None were rarer than the Bahia Emerald. A block of black schist and green crystals, it looks less emerald than meteorite. The General, Fantástico reported, bought it for $1,700.

“We are unaware of a piece so rare and unique, with the emerald crystals so well formed,” a geologist hired by the Brazilian mining ministry would report. “It should be sent to a mineral museum so that Brazilians and foreign tourists can get to know the riches produced in Brazil.”

Instead, court records show, the General sold it for $8,000 to two gem prospectors. They took it to São Paulo and stored it at a cluttered car repair shop, where mechanic Antonio Luiz Fernandes de Abreu said it spent years “literally in the way.”

In 2005, the prospectors shipped it to the United States in hopes of finding a buyer.

‘Unlike anything I had ever seen’

In America, a succession of amateur gem speculators – one lived in a trailer with his elderly mother; another was a plumber in Pasadena, Calif. – tried and failed to land a big buyer.

Next up was Ferrara, who was granted the emerald’s deed with a promise he’d split proceeds from any sale with the plumber, Larry Biegler.

At the time, Ferrara says, he was broke and homeless, reeling from the housing market crash.
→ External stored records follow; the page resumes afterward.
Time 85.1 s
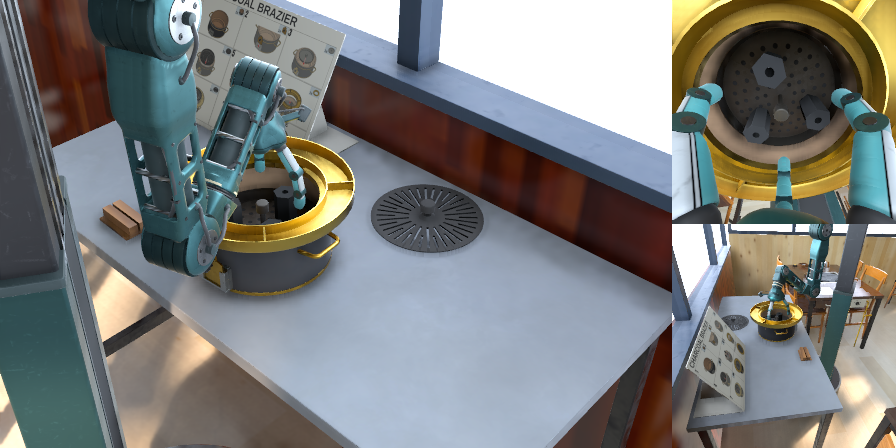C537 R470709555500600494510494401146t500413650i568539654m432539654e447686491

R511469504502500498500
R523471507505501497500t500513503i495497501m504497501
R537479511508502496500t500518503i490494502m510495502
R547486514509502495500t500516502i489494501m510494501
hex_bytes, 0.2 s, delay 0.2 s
The emerald “was unlike anything I had ever seen,” Ferrara wrote in his unpublished memoir. “To me, it was the equivalent to being in a room with the Ark of the Covenant.”
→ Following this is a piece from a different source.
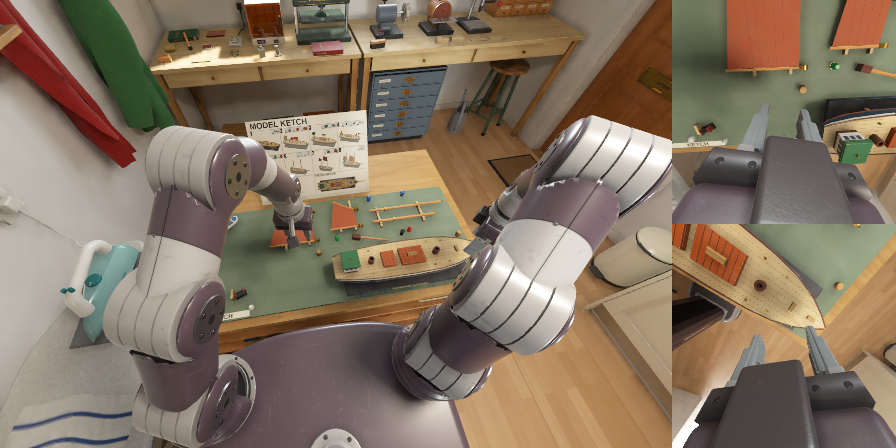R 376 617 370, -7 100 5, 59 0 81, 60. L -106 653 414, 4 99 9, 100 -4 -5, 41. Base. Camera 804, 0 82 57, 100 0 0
But relations between Ferrara and Biegler turned acrimonious. Ferrara teamed with Idaho businessman Kit Morrison, who put up $1.3 million for a stake in selling it.

Biegler told police the rock was stolen and claimed the Brazilian mafia was after him. The Los Angeles Sheriff’s Department found the rock and seized it. Ferrara and Biegler disputed its ownership. A judge in Los Angeles sided with Ferrara and Morrison in 2015.

Biegler didn’t respond to a request for comment.

As the men fought over the stone, U.S. Immigration and Customs Enforcement told Brazilian officials about it. The country, which has lost more than 900 cultural relics to traffickers and has seen its own natural riches paraded by wealthier nations, is sensitive to the issue. It opened a criminal probe.

Authorities, court records show, found that the first license to mine the site that yielded the Bahia Emerald wasn’t issued until years after its discovery. That the speculators who sent the rock to the United States identified it falsely in exportation documents as “bitumen and asphalt.” That a São Paulo gem expert had told them it was worth $372 million, but they estimated its value at $100.

A court found speculators Elson Alves Ribeiro and Rui Saraiva Filho guilty of smuggling and usurpation of public property and sentenced each to prison.

“We are not a colony,” Judge Valdirene Ribeiro de Souza Falcão wrote. “We are a sovereign country. Our riches cannot be distributed to innumerable countries at modest prices.”

Efforts to contact Ribeiro were unsuccessful. Saraiva has died.

Brazil ordered the gem’s forfeiture and invoked the Mutual Legal Assistance Treaty, a diplomatic accord that compels signatories to assist in criminal matters. In 2015, the United States petitioned the D.C. federal court for its return to Brazil.

The final chapter

Despite the emerald’s supposed value, no one has ever made much off it.

Morrison, co-owner of FM Holdings, expects it will always be that way. He’d spent 16 years and more than $2 million in pursuit of the emerald. But when he answered the phone Wednesday, his voice betrayed resignation.

Nine years after Brazil sought U.S. help in recovering the stone, a decision is finally at hand. U.S. Judge Reggie B. Walton announced this week he’d soon issue his ruling. The gem is poised to depart the custody of the Los Angeles Sheriff’s Department. But Morrison, who established his ownership credentials in the California court, doesn’t think it will be coming home with him.

“I won and was deemed the bona fide good purchaser of the emerald,” he said. “But in life, you can win, and not win.”

He’s been under the stone’s spell for long enough.

“If it’s truly a national treasure it belongs in Brazil,” he said. “That’s where I’m at right now. I have to look at the reality.”

Ferrara doesn’t want to hear it. There’s still a chance. The Bahia Emerald can still be theirs.

“Do I want to continue to fight?” he asked. “Yes, absolutely. I didn’t put 16 years of my life into this for nothing.”